Your patent application will be published by the Patents Office in its own official journal. This will happen 18 months after the date that you first filed a provisional application. Your application is now open to public inspection. Anybody can go to any Patent Office in any capital city and either examine a copy of your specifications or even buy a copy. Your specifications will also be sent to certain libraries and to overseas patent offices.

However, publication does not mean that your patent has been accepted by the Patents Office. Your patent must still be examined by the Patents Office. You may request this at any time up to five years after filing your complete application. You must pay a fee to have the examination carried out. In any case, if you do not ask for examination of your application, the Patents Office will eventually direct you to ask for examination. At this stage, you will have to inform the Patents Office of the results of any searches that you have carried out at overseas Patents Offices. The examination of the Patents Office will include investigating the following: 1) Is the person entitled to the patent? 2) Is the description of the invention sufficiently clear and complete? 3) Is the invention claimed a manner of manufacture? 4) Are the claims made supported by the description? 5) Do the claims cover no more than one invention? 6) Do the claims define a new invention? 7) Do the claims define an invention which is not obvious? 8) Are the claims clear and free of any ambiguity? You will usually find that you will have to amend your specification to overcome objections raised by the examiner.

Once you have met the requirements of the examiner, the application is accepted by the Patents Office. This acceptance is advertised in the Patents Office official journal.

Then, for a period of three months, any interested party can oppose the granting of a patent to you. He will do this by filing evidence with the Patents Office tending to show that you are not entitled to a patent. There is then a hearing before the Commissioner of Patents and the matter is decided by him.
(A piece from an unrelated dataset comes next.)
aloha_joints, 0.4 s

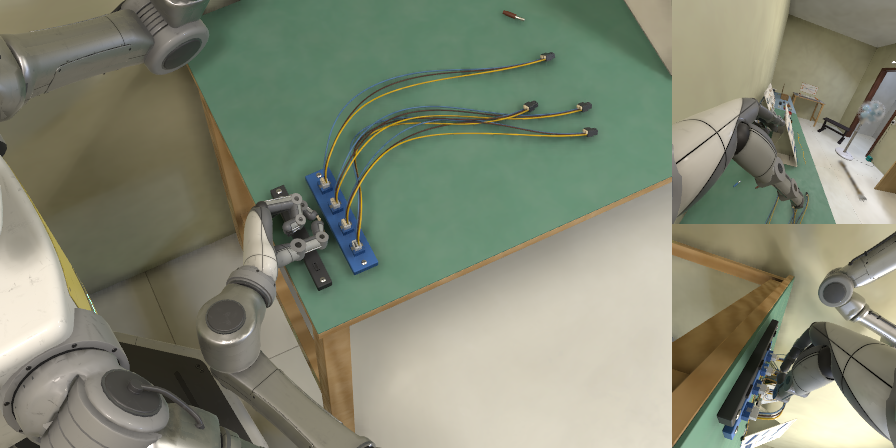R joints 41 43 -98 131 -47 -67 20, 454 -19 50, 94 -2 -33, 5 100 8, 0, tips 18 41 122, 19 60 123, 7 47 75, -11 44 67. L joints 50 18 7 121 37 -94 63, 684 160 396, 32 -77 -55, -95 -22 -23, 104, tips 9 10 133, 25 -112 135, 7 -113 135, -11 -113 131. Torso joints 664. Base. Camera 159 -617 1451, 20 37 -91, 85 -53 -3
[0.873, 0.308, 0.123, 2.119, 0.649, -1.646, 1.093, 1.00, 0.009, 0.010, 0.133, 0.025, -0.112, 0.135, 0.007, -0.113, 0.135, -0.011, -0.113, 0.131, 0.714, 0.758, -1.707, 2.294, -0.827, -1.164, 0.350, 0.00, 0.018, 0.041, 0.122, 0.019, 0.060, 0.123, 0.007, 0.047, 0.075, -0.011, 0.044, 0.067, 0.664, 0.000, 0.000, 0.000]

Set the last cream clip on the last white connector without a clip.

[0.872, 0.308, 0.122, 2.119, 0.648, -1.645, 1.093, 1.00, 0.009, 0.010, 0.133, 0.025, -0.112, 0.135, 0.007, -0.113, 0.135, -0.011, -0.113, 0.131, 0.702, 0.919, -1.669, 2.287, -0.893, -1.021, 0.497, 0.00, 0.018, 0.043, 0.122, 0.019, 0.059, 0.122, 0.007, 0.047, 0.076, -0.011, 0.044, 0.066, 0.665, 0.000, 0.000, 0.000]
If nobody opposes your application, or if somebody does and the matter is decided in your favour, you pay a sealing fee and the patent is granted. You are sent a certificate. However, for the remainder of the 20 years, you must pay renewal fees. Your patent will lapse if these are not paid.

There are some differences if you apply for a Petty patent instead of a Standard patent. The differences are as follows. In a Petty patent specification, you can have only one independent claim and up to two dependant claims. You do not have to formally apply for examination. Your Petty patent application is automatically examined within a few weeks of filing it. The search for prior publication is confined to documents published in Australia and not world-wide. When the Commissioner of Patents is satisfied with your application, a patent is granted. It is initially for one year but can be renewed for a further five years. When your Petty patent has been granted, details will be published in the official journal. If your Petty patent application is rejected, details will never be published.


If you are thinking of applying for a patent, you must not publicly disclose your invention before you have filed your application. If you do disclose information, for example, by word of mouth, the demonstration of a model, the sale of the product, an advertisement, an article in a journal, appearing on a TV show like "The Inventors", then this could prevent you from getting a valid patent. It could also be grounds for having the patent revoked if one has already been granted. You cannot sue for infringement of a patent until the patent has been granted and sealed. You can then sue for any infringement that occurred since the patent was laid open to public inspection. Consequently, if you had told somebody of your invention and he had used your invention prior to public inspection of your application, you might not be able to sue him for this period of use. However, you may safely disclose your invention in confidence to a professional advisor such as a patent attorney.

Once you have obtained a patent, you can exploit it by 1) engaging in manufacture yourself or 2) "leasing" the patent and obtaining royalties for its use or 3) selling the patent outright to someone else.